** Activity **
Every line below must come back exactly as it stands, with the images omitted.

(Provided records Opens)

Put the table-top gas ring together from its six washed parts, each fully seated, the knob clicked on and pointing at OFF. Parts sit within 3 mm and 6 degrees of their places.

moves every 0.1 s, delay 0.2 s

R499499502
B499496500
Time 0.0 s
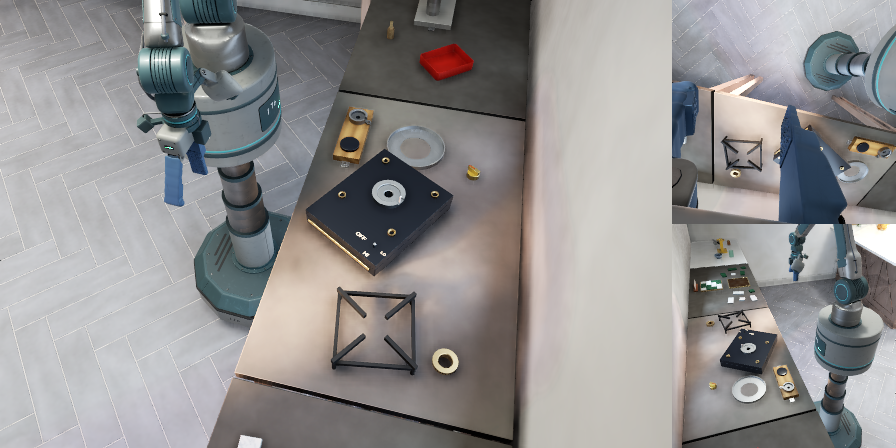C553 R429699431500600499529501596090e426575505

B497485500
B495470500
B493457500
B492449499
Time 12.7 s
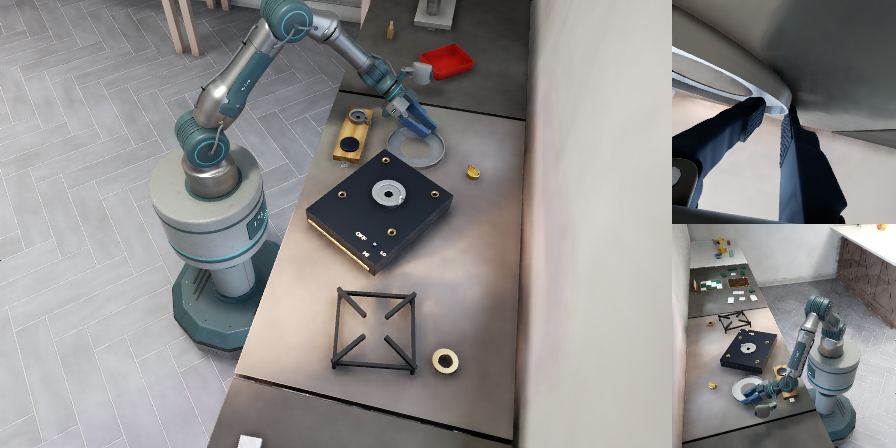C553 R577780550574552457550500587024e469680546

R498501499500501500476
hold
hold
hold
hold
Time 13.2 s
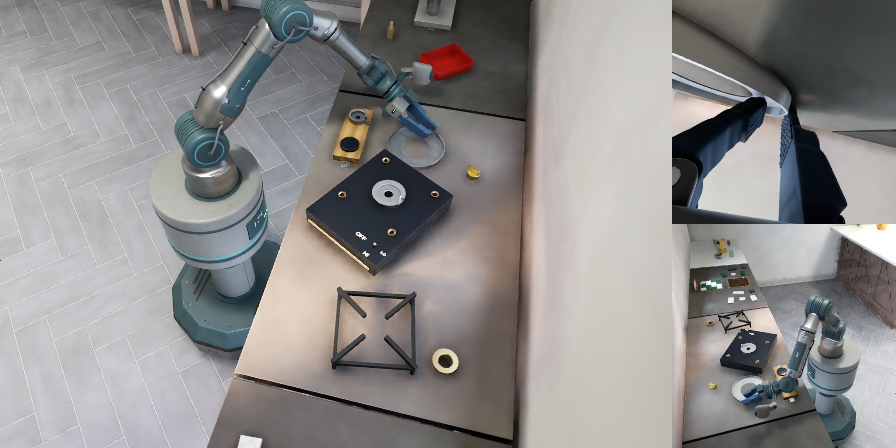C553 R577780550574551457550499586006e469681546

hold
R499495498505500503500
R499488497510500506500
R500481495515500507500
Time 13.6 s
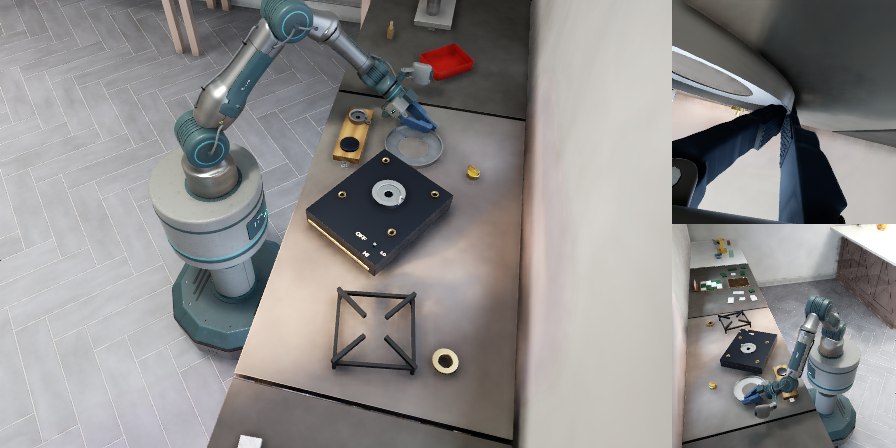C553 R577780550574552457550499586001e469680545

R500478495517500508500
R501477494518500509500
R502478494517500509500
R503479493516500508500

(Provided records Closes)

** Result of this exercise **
Put the table-top gas ring together from its six washed parts, each fully seated, the knob clicked on and pointing at OFF. Parts sit within 3 mm and 6 degrees of their places.

moves every 0.1 s, delay 0.2 s

R499499502
B499496500
Time 0.0 s
C553 R429699431500600499529501596090e426575505

B497485500
B495470500
B493457500
B492449499
Time 12.7 s
C553 R577780550574552457550500587024e469680546

R498501499500501500476
hold
hold
hold
hold
Time 13.2 s
C553 R577780550574551457550499586006e469681546

hold
R499495498505500503500
R499488497510500506500
R500481495515500507500
Time 13.6 s
C553 R577780550574552457550499586001e469680545

R500478495517500508500
R501477494518500509500
R502478494517500509500
R503479493516500508500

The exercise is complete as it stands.